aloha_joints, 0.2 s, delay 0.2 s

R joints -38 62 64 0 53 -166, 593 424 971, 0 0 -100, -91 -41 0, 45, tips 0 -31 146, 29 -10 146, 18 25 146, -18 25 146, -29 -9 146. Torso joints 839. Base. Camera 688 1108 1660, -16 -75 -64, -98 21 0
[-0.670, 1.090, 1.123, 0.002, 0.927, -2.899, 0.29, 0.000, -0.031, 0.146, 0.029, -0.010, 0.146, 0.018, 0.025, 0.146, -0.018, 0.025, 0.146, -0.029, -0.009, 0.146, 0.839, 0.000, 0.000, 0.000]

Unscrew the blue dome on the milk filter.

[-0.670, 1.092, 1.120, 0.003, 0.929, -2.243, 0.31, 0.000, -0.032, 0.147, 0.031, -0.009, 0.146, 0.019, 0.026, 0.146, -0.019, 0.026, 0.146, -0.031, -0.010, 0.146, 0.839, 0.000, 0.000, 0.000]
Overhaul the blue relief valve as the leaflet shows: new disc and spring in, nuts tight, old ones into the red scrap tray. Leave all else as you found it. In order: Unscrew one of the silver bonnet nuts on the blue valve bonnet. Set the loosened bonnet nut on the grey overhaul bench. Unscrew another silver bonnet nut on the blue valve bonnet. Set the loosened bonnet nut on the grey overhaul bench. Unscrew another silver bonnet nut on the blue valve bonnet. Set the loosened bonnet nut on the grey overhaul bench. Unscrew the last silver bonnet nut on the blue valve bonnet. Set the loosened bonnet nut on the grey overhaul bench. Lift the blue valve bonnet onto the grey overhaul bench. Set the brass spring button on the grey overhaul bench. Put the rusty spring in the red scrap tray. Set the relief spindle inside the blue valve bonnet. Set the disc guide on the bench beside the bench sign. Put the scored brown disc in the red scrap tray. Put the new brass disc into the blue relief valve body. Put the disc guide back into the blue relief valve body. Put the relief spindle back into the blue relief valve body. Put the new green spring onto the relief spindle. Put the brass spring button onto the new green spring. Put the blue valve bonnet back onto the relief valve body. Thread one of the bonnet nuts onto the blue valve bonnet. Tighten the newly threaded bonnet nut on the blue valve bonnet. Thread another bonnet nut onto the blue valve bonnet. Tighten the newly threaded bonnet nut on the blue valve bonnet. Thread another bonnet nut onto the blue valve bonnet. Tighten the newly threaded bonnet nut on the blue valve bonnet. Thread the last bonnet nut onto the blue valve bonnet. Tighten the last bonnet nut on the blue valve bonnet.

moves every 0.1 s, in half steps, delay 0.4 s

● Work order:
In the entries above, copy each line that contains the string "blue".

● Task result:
Unscrew the blue dome on the milk filter.
Overhaul the blue relief valve as the leaflet shows: new disc and spring in, nuts tight, old ones into the red scrap tray. Leave all else as you found it. In order: Unscrew one of the silver bonnet nuts on the blue valve bonnet. Set the loosened bonnet nut on the grey overhaul bench. Unscrew another silver bonnet nut on the blue valve bonnet. Set the loosened bonnet nut on the grey overhaul bench. Unscrew another silver bonnet nut on the blue valve bonnet. Set the loosened bonnet nut on the grey overhaul bench. Unscrew the last silver bonnet nut on the blue valve bonnet. Set the loosened bonnet nut on the grey overhaul bench. Lift the blue valve bonnet onto the grey overhaul bench. Set the brass spring button on the grey overhaul bench. Put the rusty spring in the red scrap tray. Set the relief spindle inside the blue valve bonnet. Set the disc guide on the bench beside the bench sign. Put the scored brown disc in the red scrap tray. Put the new brass disc into the blue relief valve body. Put the disc guide back into the blue relief valve body. Put the relief spindle back into the blue relief valve body. Put the new green spring onto the relief spindle. Put the brass spring button onto the new green spring. Put the blue valve bonnet back onto the relief valve body. Thread one of the bonnet nuts onto the blue valve bonnet. Tighten the newly threaded bonnet nut on the blue valve bonnet. Thread another bonnet nut onto the blue valve bonnet. Tighten the newly threaded bonnet nut on the blue valve bonnet. Thread another bonnet nut onto the blue valve bonnet. Tighten the newly threaded bonnet nut on the blue valve bonnet. Thread the last bonnet nut onto the blue valve bonnet. Tighten the last bonnet nut on the blue valve bonnet.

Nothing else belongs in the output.